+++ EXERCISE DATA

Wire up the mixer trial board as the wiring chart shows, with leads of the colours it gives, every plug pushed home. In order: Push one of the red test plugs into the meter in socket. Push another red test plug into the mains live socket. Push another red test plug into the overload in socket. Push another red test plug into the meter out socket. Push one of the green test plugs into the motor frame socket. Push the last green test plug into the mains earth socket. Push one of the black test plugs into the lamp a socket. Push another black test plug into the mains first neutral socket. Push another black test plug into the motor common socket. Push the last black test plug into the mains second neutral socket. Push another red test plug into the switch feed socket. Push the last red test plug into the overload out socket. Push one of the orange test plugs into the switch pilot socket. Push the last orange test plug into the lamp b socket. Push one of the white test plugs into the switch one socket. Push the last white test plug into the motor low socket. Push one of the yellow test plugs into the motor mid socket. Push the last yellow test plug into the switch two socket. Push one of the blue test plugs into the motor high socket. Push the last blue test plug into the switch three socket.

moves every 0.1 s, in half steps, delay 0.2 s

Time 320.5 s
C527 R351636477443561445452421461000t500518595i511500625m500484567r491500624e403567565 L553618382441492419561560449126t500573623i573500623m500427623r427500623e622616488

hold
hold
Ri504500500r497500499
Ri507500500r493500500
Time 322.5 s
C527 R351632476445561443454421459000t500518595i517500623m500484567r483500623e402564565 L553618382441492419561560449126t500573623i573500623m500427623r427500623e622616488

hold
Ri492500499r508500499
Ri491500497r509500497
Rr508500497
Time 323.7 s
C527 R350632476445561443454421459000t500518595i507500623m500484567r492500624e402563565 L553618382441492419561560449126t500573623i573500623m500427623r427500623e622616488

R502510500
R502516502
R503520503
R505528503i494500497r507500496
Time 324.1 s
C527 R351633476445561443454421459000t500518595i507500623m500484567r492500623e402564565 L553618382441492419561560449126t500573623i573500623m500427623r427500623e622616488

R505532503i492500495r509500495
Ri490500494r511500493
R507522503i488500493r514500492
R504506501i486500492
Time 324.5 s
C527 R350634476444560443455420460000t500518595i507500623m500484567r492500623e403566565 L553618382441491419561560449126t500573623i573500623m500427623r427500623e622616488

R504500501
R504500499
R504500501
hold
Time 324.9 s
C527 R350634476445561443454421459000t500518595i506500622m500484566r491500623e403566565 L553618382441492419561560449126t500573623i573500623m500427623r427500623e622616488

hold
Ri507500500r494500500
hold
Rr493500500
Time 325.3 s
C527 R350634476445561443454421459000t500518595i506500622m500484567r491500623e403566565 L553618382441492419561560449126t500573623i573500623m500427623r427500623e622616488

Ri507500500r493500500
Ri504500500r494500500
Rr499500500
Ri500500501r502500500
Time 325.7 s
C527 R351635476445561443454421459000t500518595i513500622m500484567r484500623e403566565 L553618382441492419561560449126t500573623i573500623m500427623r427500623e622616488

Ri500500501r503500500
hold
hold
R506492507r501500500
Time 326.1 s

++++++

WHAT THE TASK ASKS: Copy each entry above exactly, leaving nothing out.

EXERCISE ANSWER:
Wire up the mixer trial board as the wiring chart shows, with leads of the colours it gives, every plug pushed home. In order: Push one of the red test plugs into the meter in socket. Push another red test plug into the mains live socket. Push another red test plug into the overload in socket. Push another red test plug into the meter out socket. Push one of the green test plugs into the motor frame socket. Push the last green test plug into the mains earth socket. Push one of the black test plugs into the lamp a socket. Push another black test plug into the mains first neutral socket. Push another black test plug into the motor common socket. Push the last black test plug into the mains second neutral socket. Push another red test plug into the switch feed socket. Push the last red test plug into the overload out socket. Push one of the orange test plugs into the switch pilot socket. Push the last orange test plug into the lamp b socket. Push one of the white test plugs into the switch one socket. Push the last white test plug into the motor low socket. Push one of the yellow test plugs into the motor mid socket. Push the last yellow test plug into the switch two socket. Push one of the blue test plugs into the motor high socket. Push the last blue test plug into the switch three socket.

moves every 0.1 s, in half steps, delay 0.2 s

Time 320.5 s
C527 R351636477443561445452421461000t500518595i511500625m500484567r491500624e403567565 L553618382441492419561560449126t500573623i573500623m500427623r427500623e622616488

hold
hold
Ri504500500r497500499
Ri507500500r493500500
Time 322.5 s
C527 R351632476445561443454421459000t500518595i517500623m500484567r483500623e402564565 L553618382441492419561560449126t500573623i573500623m500427623r427500623e622616488

hold
Ri492500499r508500499
Ri491500497r509500497
Rr508500497
Time 323.7 s
C527 R350632476445561443454421459000t500518595i507500623m500484567r492500624e402563565 L553618382441492419561560449126t500573623i573500623m500427623r427500623e622616488

R502510500
R502516502
R503520503
R505528503i494500497r507500496
Time 324.1 s
C527 R351633476445561443454421459000t500518595i507500623m500484567r492500623e402564565 L553618382441492419561560449126t500573623i573500623m500427623r427500623e622616488

R505532503i492500495r509500495
Ri490500494r511500493
R507522503i488500493r514500492
R504506501i486500492
Time 324.5 s
C527 R350634476444560443455420460000t500518595i507500623m500484567r492500623e403566565 L553618382441491419561560449126t500573623i573500623m500427623r427500623e622616488

R504500501
R504500499
R504500501
hold
Time 324.9 s
C527 R350634476445561443454421459000t500518595i506500622m500484566r491500623e403566565 L553618382441492419561560449126t500573623i573500623m500427623r427500623e622616488

hold
Ri507500500r494500500
hold
Rr493500500
Time 325.3 s
C527 R350634476445561443454421459000t500518595i506500622m500484567r491500623e403566565 L553618382441492419561560449126t500573623i573500623m500427623r427500623e622616488

Ri507500500r493500500
Ri504500500r494500500
Rr499500500
Ri500500501r502500500
Time 325.7 s
C527 R351635476445561443454421459000t500518595i513500622m500484567r484500623e403566565 L553618382441492419561560449126t500573623i573500623m500427623r427500623e622616488

Ri500500501r503500500
hold
hold
R506492507r501500500
Time 326.1 s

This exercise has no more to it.